Too often on the floor of this Chamber and too often in politics, we use words such as "bravery" and "toughness" and resolve." We describe votes as "tough." We describe speeches as "brave." The men and women serving in combat know the real meaning of these words. They go about their dangerous duty with the pride of professionals. They live and work under the shadow of violence, never knowing what might be facing them around the next corner, and they do it with stoic resolve that reflects their character and their training. They do not have the luxury of picking and choosing when and where to fight. They go where their country sends them and stand shoulder to shoulder with their brothers and sisters in arms and face whatever is thrown at them. What we consider heroic, they consider doing their job.
Their sacrifices deserve and demand leadership, our leadership, collectively. We owe to it them and to every person we were elected to represent to vote on this resolution, to take a stand about how this war will proceed. It is our job. It is time to stop stalling and face our responsibility, a responsibility that pales in comparison to that which is taken every day by our troops in Iraq.
I thank the Chair.
The Presiding Officer: The Senator from Virginia.
Mr. Webb: Mr. President, I ask unanimous consent to speak for up to 10 minutes.
The Presiding Officer: Without objection, it is so ordered.
Mr. Webb: Mr. President, I would like to state my support of the vote we will take tomorrow. Last week, I expressed my support for the bipartisan Levin-Warner resolution which was denied a vote by the full Senate due to procedural motions. Ten days later, we find ourselves in a similar situation.
Our colleagues in the House have spent the last 4 days debating the current course of action in Iraq, and they have completed a vote on final passage today. At the same time, the Senate has continued to engage in partisan bickering and political gamesmanship. The House found a way, it found a bill, and it took a vote. We have a bill, and we need to debate it.
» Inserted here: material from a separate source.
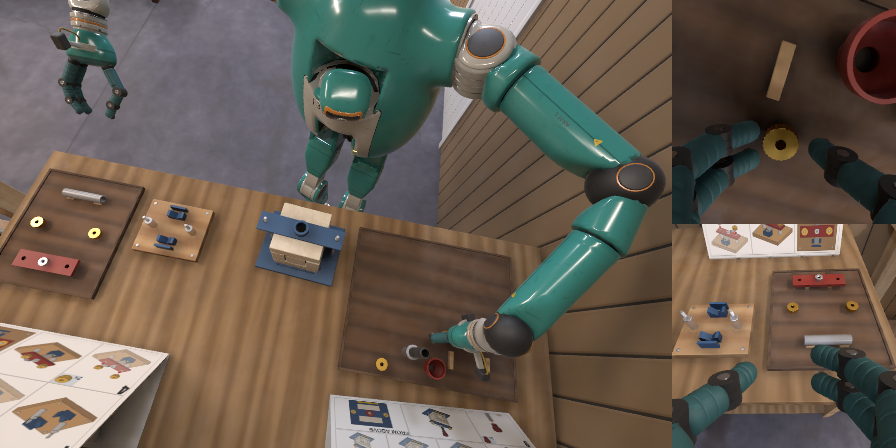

At bottom, this debate is not about whether one is a Republican or Democrat; it is about the legislative branch exerting its proper constitutional oversight by deliberating on the most vital and challenging issue of our day. I would urge my colleagues to think about the vote that took place in 2002 authorizing the use of force in Iraq and about what happened afterward. This was not a party-line vote. I was not a Member of this body, and I do personally believe it was an erroneous vote, at least in its outcome, but at the same time, most importantly, we should look at the lack of respect shown by the administration after the vote. This lack of respect was a clear signal that the true issues dividing us in this Government are more related to the relations between the executive and legislative branches than between our respective parties.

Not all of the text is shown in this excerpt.